The authors consider a group graded ring \(A\) with a graded simple left module \(M\). They define graded automorphisms of \(A\) and define derivations of \(A\) as certain mappings of \(A\) to endomorphisms of \(M\).
Among a number of other results in the paper the authors extend density results for \(A\) acting on independent homogeneous elements of \(M\) to the case of a finite collection of nonisomorphic \(M_i\). The authors prove the equivalence of the existence of \(\{\alpha_1,\dots,\alpha_n\}\) of pairwise, independent, graded automorphisms of \(A\) (\(\alpha_i^{-1}\alpha_j\) is outer) to the following: for independent homogeneous elements \(\{x_1,\dots,x_k\}\) of \(M\) and any \(y_{ij}\in M\) there is \(a\in A\) so that \(a^{\alpha_i}x_j=y_{ij}\). A corresponding result holds for independent (modulo inner) derivations.
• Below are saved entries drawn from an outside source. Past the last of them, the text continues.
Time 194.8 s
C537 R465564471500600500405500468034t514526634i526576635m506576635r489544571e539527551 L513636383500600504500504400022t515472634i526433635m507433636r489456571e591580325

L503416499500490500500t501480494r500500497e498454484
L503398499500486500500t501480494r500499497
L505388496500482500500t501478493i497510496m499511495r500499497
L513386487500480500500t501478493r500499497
The main result of the paper is similar to these, showing that a finite set \(\{d_i\}\) of independent derivations and a finite set \(\{\alpha_j\}\) of mutually outer automorphisms leads to a density result for \(\{a^{h_s}\}\) acting on independent homogeneous elements of \(M\), for some \(a\in A\), where \(h_s\) is a composition using some of the \(d_i\) followed by an \(\alpha_j\).

MSC:

16W50 Graded rings and modules (associative rings and algebras)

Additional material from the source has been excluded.